Download the file by inserting the URL below:

fs::dir_create(here("data")) # create a data folder 
download.file(
  url = URL_HERE, # url of file to download
  destfile = here("data/comics.csv") # directory/name_of_file
)

Then click on the data folder in the “Files” panel.

Double click on “comics.csv” and click on “Import Dataset…”

Check the data in the “Data Preview” pane and ensure that it looks as it should.

Next, click on the clipboard icon to copy the code from the “Code Preview” pane, then click “Import”.

#PASTE THE CODE FROM "Code Preview" HERE

Data

The comics dataset includes basic information scraped from the superheroDb for a kaggle competition.

## An overview of the dataset and type of variables
glimpse(comics)

The first superhero is named “A-Bomb” he is male, with yellow eyes, human, with no hair. Marvel Comics created him and his skin color is not listed, but his height and weight are.

  1. Are there any differences between the data on the website above and the one in R? What are they? (Hint: which function can you use to see the whole dataset?)

    praise()
  2. The ___ dataset has ___ observations and ___ variables.

  3. Classify all variables in the dataset as either: quantitative discrete, quantitative continuous, qualitative nominal, qualitative ordinal.

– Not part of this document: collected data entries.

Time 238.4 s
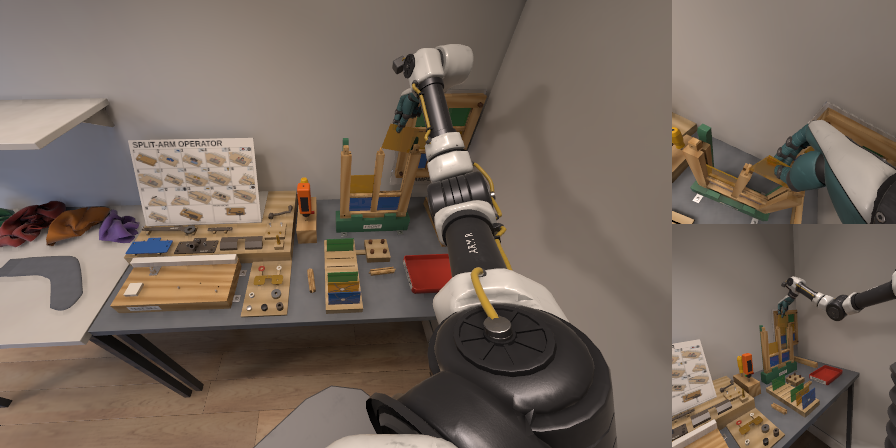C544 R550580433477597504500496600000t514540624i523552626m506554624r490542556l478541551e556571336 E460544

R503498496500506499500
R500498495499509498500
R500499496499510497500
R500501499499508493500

Which of these variables is also categorical?

Counts

  1. How many publishers are there in this dataset?

    comics %>% 
      distinct(Publisher) # finds the levels of publisher
  2. How many levels of the variable Alignment are there in this dataset?

    comics %>% 
      INSERT_FUNCTION(INSERT_VARIABLE)

A common way to represent the number of cases that fall into each combination of levels of two categorical variables, such as these, is with what’s called a “contingency table.” Note that each superhero appears in exactly one cell, statisticians call this mutually exclusive.

praise()
  1. Which is the most common category in this contingency table? How many superheros are in that category? (note: please look at both of the next two blocks of code.)

    comics %>% 
      count(Publisher, Alignment) %>% # counts all combinations
      View()

The long format above is difficult to see clearly. The format we normally use for contingency tables is the wide format.

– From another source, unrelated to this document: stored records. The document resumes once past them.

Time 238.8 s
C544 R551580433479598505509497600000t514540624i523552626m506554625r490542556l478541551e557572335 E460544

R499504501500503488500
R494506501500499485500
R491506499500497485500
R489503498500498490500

The third line of coding below takes a long table and makes it wide by moving the Alignment variable to the columns, and filling the values of the table with the count variable (n). The names_from argument tells R where the names of the new columns are coming from (i.e. what variable), and the values_from argument tells R where the values in the table are coming from. Here, the values we want in our table are stored as a variable labeled n in our table.

comics %>% 
  count(Publisher, Alignment) %>%  # counts all combinations
  pivot_wider(names_from = Alignment, 
              values_from = n) # pivots from long to wide 
  1. There are about ___ good superheros for each bad superhero.

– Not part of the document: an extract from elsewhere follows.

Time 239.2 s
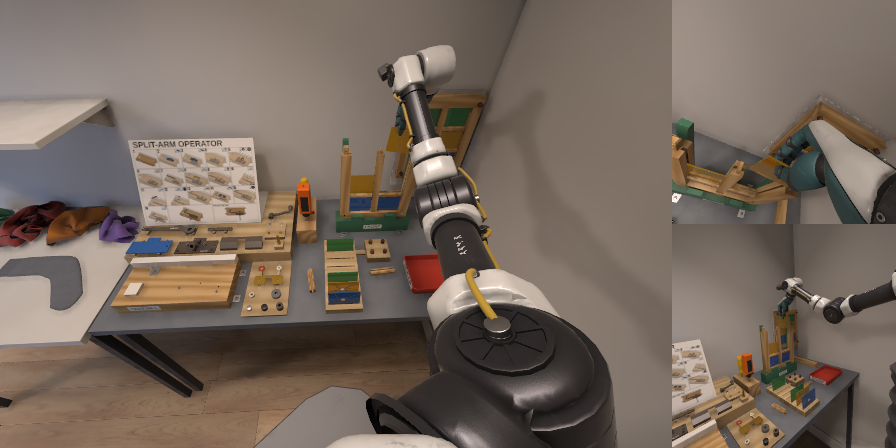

    ggplot(data = comics) + # the dataset
      geom_bar(mapping = aes(x = Alignment)) # a bar chart of Alignment
  2. Look at the next two plots and find the difference between them. What would make you use one plot over the other? Which plot shows that females are much more likely to be good superheros than bad? Which one shows that good superheros are more likely to be missing gender? And which that females are more likely to be good superheros than males? All of these mean that the variables gender and alignment are associated, the value of one impacts upon the value of the other.

    ggplot(data = comics) + # add the data
      geom_bar(mapping = aes(x = Gender, # bar chart of gender
                             fill = Alignment)) +  # colored by alignment
      labs(title = "Gender colored with alignment") # add title
    ggplot(data = comics) + # add the data
      geom_bar(mapping = aes(x = Alignment, # bar chart of alignment
                             fill = Gender)) + # colored by gender
      labs(title = "Alignment colored with gender")  # add title

We note that the commonly held belief that gender is binary is no longer the scientific consensus and that gender is a complex spectrum.

Statisticians want to discuss the strength of association of variables. They want to ensure that this association is not the result of random noise, but instead is a function of the underlying population of interest (all superheros).

praise()

Chi-Squared test

To test for independence in 2 categorical variables, statisticians use a Chi-squared test. This is a hypothesis test so it has both a null hypothesis (\(H_0\)) and an alternative hypothesis (\(H_A\)).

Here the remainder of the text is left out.